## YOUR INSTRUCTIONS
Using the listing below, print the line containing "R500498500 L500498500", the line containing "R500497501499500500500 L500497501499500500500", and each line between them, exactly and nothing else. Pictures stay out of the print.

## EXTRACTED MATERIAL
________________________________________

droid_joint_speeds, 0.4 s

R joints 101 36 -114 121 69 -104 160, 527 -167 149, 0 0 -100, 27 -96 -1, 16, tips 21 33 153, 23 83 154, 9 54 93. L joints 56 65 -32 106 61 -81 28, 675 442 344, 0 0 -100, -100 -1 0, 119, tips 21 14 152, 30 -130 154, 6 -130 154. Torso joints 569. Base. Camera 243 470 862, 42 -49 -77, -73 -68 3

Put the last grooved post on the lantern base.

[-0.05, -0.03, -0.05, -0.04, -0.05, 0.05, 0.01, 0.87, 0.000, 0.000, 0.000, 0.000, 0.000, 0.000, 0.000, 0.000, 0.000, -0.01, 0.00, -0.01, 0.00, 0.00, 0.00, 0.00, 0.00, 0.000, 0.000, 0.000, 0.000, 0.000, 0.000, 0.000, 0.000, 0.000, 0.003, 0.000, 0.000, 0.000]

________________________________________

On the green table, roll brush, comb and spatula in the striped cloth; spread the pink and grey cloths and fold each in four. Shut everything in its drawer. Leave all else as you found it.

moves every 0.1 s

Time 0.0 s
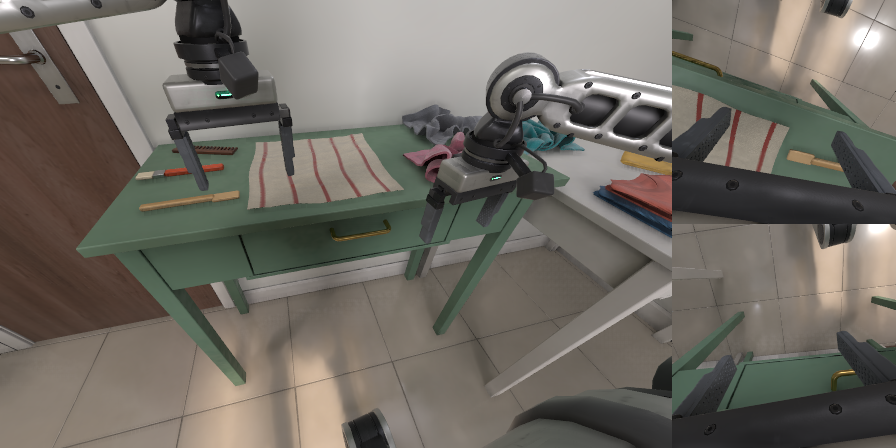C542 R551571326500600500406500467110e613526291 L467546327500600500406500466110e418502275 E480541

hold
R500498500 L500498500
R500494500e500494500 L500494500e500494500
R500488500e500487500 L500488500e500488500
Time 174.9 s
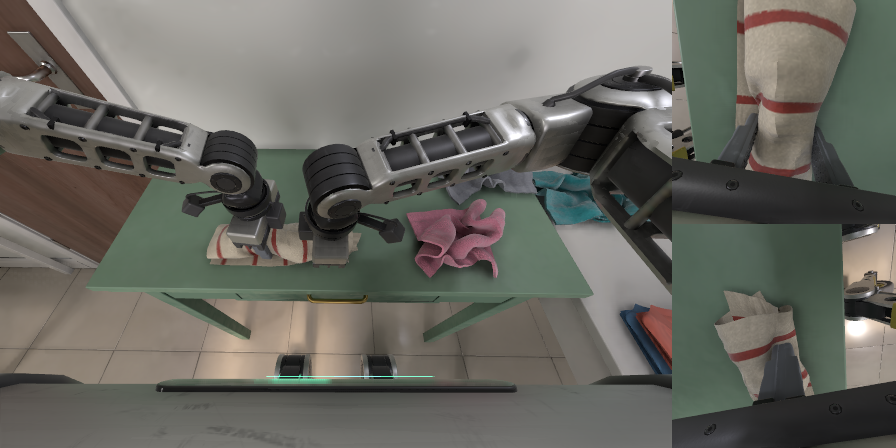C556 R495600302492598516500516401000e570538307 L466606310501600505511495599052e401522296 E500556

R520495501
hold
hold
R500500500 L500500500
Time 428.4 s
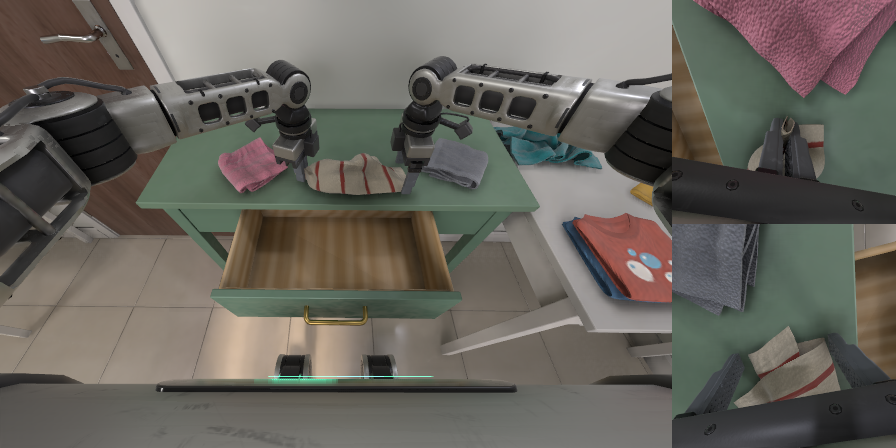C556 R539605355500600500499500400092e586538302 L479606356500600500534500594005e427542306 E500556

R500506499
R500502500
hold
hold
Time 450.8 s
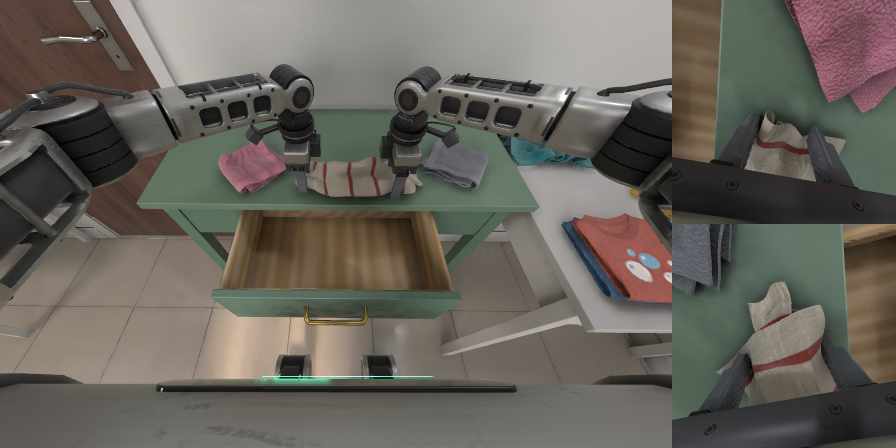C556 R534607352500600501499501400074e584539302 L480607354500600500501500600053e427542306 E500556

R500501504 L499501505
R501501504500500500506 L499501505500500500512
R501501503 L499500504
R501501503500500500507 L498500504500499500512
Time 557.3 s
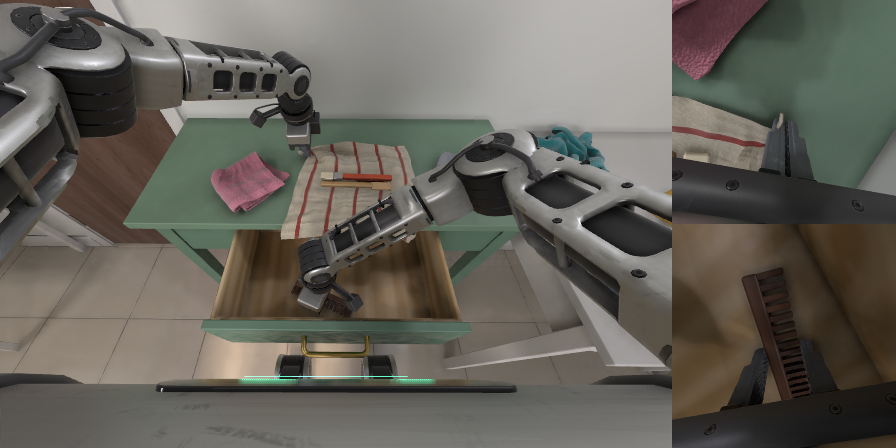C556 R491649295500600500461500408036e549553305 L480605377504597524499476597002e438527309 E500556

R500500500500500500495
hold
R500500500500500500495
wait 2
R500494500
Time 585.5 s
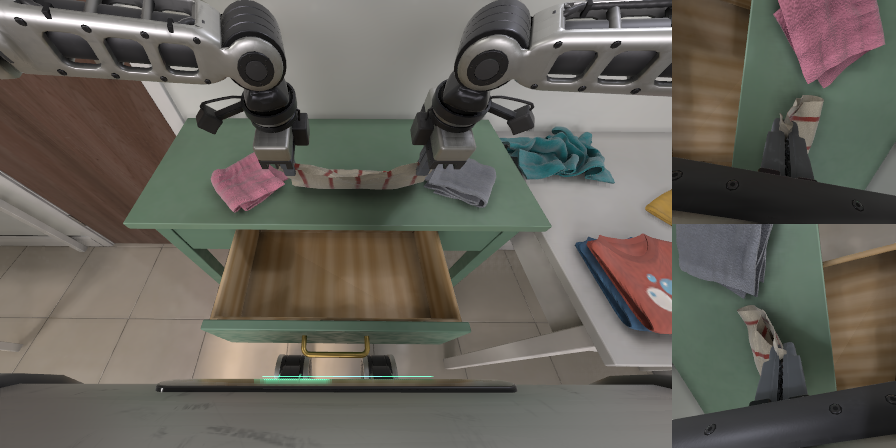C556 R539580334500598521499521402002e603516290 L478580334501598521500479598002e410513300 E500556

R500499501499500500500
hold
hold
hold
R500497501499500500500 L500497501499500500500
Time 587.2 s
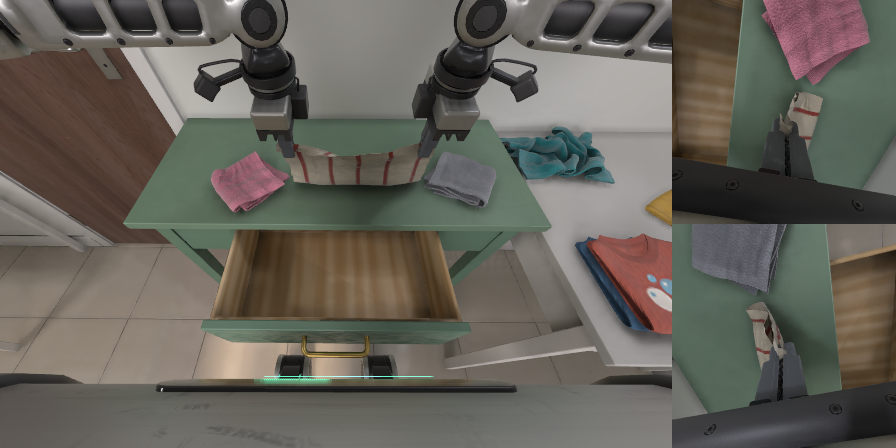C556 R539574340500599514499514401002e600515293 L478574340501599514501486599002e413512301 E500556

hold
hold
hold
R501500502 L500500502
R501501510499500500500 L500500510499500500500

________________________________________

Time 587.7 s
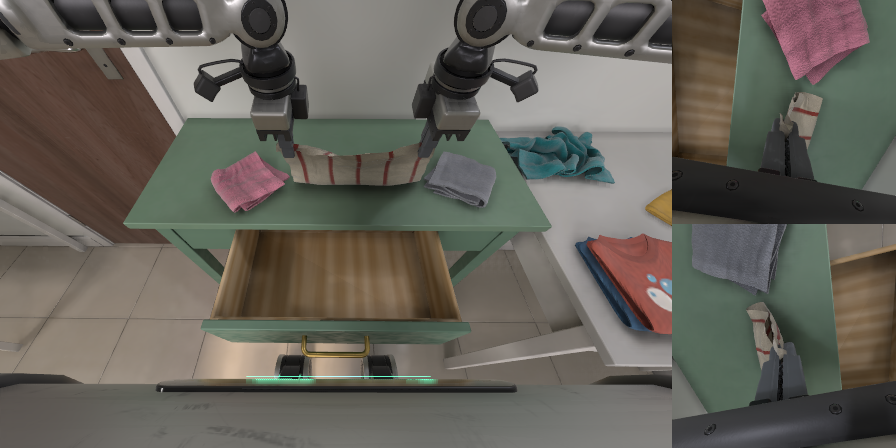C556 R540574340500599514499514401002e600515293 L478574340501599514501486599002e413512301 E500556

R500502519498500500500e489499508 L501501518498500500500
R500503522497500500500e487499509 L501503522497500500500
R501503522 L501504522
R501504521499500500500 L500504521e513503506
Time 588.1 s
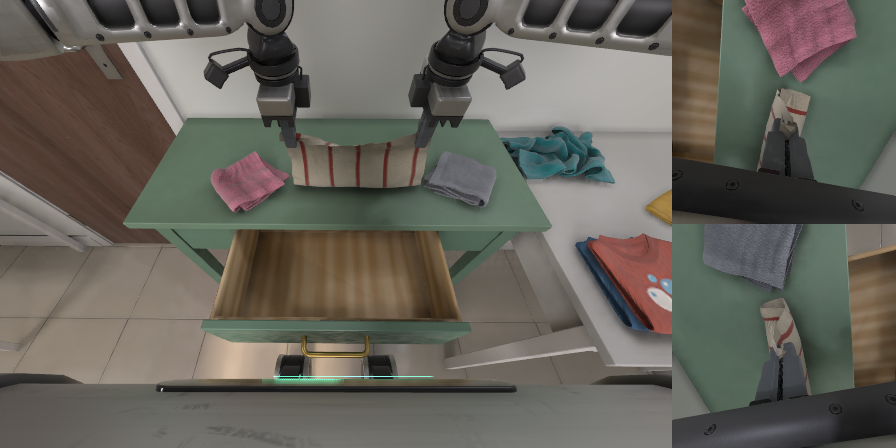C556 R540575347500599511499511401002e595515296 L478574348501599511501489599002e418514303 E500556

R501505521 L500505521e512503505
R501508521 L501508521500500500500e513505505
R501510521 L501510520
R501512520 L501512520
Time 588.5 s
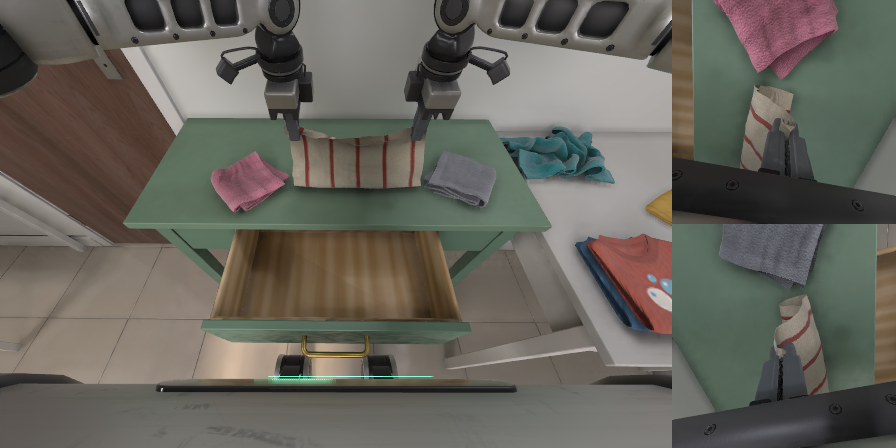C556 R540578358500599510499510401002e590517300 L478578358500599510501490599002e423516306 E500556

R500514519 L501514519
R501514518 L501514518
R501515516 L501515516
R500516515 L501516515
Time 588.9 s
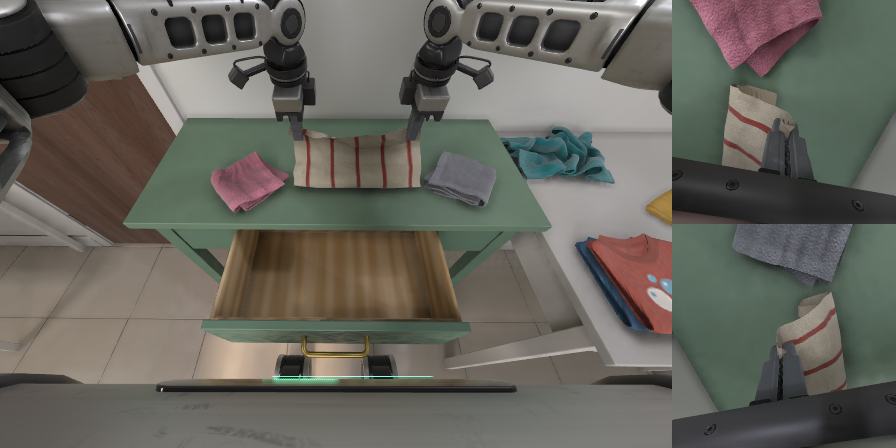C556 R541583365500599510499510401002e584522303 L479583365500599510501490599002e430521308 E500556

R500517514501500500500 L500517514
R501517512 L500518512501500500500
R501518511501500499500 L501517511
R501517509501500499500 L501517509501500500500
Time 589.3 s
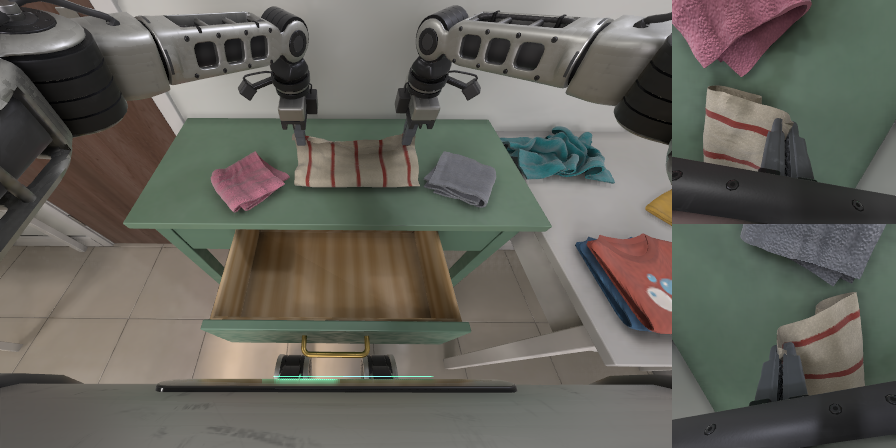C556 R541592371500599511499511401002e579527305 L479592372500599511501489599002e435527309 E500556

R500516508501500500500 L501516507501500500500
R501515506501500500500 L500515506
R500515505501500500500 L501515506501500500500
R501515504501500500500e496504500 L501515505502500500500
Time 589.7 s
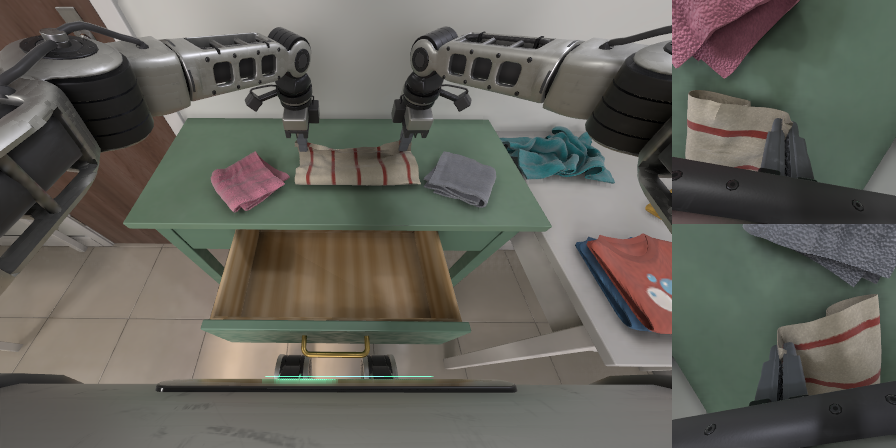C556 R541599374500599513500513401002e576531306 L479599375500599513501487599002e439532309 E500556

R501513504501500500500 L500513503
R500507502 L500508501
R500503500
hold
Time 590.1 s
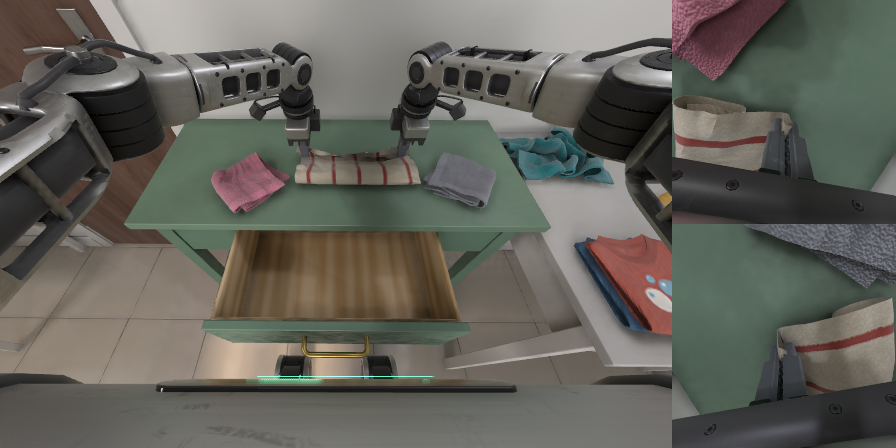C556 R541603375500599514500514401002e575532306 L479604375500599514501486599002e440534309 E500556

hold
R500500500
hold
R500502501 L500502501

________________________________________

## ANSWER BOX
R500498500 L500498500
R500494500e500494500 L500494500e500494500
R500488500e500487500 L500488500e500488500
Time 174.9 s
C556 R495600302492598516500516401000e570538307 L466606310501600505511495599052e401522296 E500556

R520495501
hold
hold
R500500500 L500500500
Time 428.4 s
C556 R539605355500600500499500400092e586538302 L479606356500600500534500594005e427542306 E500556

R500506499
R500502500
hold
hold
Time 450.8 s
C556 R534607352500600501499501400074e584539302 L480607354500600500501500600053e427542306 E500556

R500501504 L499501505
R501501504500500500506 L499501505500500500512
R501501503 L499500504
R501501503500500500507 L498500504500499500512
Time 557.3 s
C556 R491649295500600500461500408036e549553305 L480605377504597524499476597002e438527309 E500556

R500500500500500500495
hold
R500500500500500500495
wait 2
R500494500
Time 585.5 s
C556 R539580334500598521499521402002e603516290 L478580334501598521500479598002e410513300 E500556

R500499501499500500500
hold
hold
hold
R500497501499500500500 L500497501499500500500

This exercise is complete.